Life in Folders
A professional photographer might take 1,000 shots over the course of a week, saving only a handful of those for future use. This is the first rule of digital photography: the more pictures you take, the better chance you have that some might turn out.
I’m no photographer. I’m just a guy with a camera, two kids, and a heart for the sentimental. But I still take a lot of pictures, and I hold each of my photos dear — all 25,000 I’ve taken over the life of my camera, and thousands more over the life of my phones. The portraits, the action shots, the mistakes, the over-edited Instagrams, the fading blurs that my children turn into as they scatter from the sound of the shutter. Click. One more. Click. And another.
I save about one of every three pictures I take. I edit a small percentage of those, and I post an even smaller percentage for the public — enough to curate a sort of public account of my family, from our first house to our first kid to our first major accident. In this way, my photos form into a loose hierarchy of archived history. The high points that are captured are strengthened by the white space in between, where no camera was present, but memory continues to cling to some details.
I began organising information not out of boredom or pickiness, but out of necessity. My memory often fails me, so I was driven to construct a sort of scaffolding through the organization fo tasks and terms, lists and calendars, sketches and memoirs. A rough draft of what I should probably remember, if my mind wasn’t so busy wandering through itself.
Because human memory is unreliable, to say the least, we have benefited from the invention of computer memory. Aided by technology’s ability to create a concrete organisation of our thoughts and achievements — files go here, folders go there, organised by date and relevance — we’re able to let our mind wander without fear of losing something important. We can focus on the important details because we have outsourced the process, with each idea safe and sound under several layers of machine technology.
We’ve always done this. We organise our recipes and we alphabetise our books. We go through mental checklists in our head as we invite friends to a summer barbecue, invisibly marking each name as they’re invited. We place similar dishes in the same cupboard to help our minds remember where they’re located. Now, these things are increasingly being handled with us.

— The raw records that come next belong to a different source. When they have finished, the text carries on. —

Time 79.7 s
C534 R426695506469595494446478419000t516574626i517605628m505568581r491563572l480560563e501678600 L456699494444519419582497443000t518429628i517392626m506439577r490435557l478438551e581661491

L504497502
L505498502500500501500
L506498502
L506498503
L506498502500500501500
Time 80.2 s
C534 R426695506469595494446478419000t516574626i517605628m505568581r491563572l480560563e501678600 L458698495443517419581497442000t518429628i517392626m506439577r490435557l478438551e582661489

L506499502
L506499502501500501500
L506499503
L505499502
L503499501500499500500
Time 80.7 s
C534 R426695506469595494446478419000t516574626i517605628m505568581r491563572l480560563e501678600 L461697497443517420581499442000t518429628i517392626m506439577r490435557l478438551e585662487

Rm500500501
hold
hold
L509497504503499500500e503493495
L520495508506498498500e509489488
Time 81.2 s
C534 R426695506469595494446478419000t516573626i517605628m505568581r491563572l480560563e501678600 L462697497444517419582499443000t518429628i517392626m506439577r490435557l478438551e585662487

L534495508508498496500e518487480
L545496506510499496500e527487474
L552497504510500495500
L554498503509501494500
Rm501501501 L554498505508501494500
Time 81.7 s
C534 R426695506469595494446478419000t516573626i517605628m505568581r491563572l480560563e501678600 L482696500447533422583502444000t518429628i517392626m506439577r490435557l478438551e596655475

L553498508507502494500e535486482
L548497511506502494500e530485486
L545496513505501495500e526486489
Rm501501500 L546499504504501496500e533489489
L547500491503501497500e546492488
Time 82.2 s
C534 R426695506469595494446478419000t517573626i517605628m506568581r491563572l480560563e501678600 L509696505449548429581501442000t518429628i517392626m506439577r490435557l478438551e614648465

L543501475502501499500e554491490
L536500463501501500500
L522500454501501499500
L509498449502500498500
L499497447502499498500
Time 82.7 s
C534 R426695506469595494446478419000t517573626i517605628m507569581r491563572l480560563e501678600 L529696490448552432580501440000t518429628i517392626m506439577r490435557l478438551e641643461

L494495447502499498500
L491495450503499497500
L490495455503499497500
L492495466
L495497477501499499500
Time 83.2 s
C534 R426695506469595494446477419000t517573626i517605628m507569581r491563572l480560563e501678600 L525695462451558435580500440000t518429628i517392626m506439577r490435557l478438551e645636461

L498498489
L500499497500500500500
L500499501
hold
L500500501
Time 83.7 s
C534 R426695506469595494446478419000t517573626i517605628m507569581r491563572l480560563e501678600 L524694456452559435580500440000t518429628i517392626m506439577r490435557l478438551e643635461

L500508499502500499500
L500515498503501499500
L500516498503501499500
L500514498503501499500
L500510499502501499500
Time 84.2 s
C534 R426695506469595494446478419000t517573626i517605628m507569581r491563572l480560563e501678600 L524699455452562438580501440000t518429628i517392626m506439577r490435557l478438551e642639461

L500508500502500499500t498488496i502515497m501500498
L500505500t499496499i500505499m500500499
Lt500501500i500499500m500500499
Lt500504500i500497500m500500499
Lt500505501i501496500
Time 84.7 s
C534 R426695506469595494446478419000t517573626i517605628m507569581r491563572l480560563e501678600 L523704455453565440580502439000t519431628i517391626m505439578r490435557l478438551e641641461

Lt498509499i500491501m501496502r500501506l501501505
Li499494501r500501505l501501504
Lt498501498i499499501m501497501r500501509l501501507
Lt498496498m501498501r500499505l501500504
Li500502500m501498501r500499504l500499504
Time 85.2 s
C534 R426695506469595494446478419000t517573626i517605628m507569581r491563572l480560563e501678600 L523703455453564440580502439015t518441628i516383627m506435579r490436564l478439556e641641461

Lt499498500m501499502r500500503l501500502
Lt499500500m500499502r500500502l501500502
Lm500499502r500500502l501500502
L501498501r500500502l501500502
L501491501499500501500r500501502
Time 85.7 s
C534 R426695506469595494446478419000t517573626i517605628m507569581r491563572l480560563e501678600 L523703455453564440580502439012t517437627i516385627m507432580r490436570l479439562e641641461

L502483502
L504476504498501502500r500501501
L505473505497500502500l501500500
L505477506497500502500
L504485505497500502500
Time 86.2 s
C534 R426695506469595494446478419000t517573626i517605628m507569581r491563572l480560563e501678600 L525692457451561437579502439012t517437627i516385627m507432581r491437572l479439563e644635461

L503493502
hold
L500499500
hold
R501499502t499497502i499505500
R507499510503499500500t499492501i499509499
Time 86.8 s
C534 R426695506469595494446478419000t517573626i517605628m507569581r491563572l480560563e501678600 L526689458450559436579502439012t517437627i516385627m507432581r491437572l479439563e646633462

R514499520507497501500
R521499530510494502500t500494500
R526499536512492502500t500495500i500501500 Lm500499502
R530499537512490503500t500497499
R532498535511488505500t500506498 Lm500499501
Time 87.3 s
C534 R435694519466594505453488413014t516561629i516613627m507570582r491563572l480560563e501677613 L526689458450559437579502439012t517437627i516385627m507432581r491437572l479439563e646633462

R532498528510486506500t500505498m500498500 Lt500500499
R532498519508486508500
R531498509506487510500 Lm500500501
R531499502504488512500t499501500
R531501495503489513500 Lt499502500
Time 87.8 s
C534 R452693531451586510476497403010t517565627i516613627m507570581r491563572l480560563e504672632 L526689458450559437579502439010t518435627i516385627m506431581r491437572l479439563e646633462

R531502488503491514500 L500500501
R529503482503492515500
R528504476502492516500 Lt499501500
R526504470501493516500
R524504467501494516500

Here’s where the great debate rages. Is this auto-classification causing us to lose our ability to remember menial information without the aid of a machine — phone numbers, appointments, even our own thoughts about a restaurant? Are we letting go of this information and allowing it to be filed away because we enjoy the convenience? Or have we stopped regarding personal details like birthdays and addresses as “things worth remembering”?
There was a time when I could tell you the phone number of everyone I knew. Now, I file them way, organised by last name, split into device and used only as reference. Those phone numbers are just details. Individually, they represent a single person’s contact information. Together, however, they represent the story of my social circle. They represent my family. Certain groupings remind me of conferences I’ve attended; other groups bring to mind college life.
My reliance on organisation is constantly battling my attempts to live in the moment. But there’s no way I could do one without the other. My life is organised so I can be free to live it, free from anxiety and disarray. Free to create something worth saving. Worth organising. We often think of organisation — whether through site architecture or classification or simple groupings — as a way of finding things, as a road map toward hidden ideas and actions. But we rarely think of organization as a form of memory, using the connections between items to form a better understanding of the things we’ve already experienced.
I love being a human. I love the emotions, the pain and the unpredictability. But I also love being able to rely on a system. A system that allows me to think lessa bout where my memories have gone, and more on how I can continue creating new ones. Our systems might distract us from living in the moment, but they also help preserve the moment long after we’d have otherwise forgotten it.
Folder by folder. Idea by idea. Memory by memory.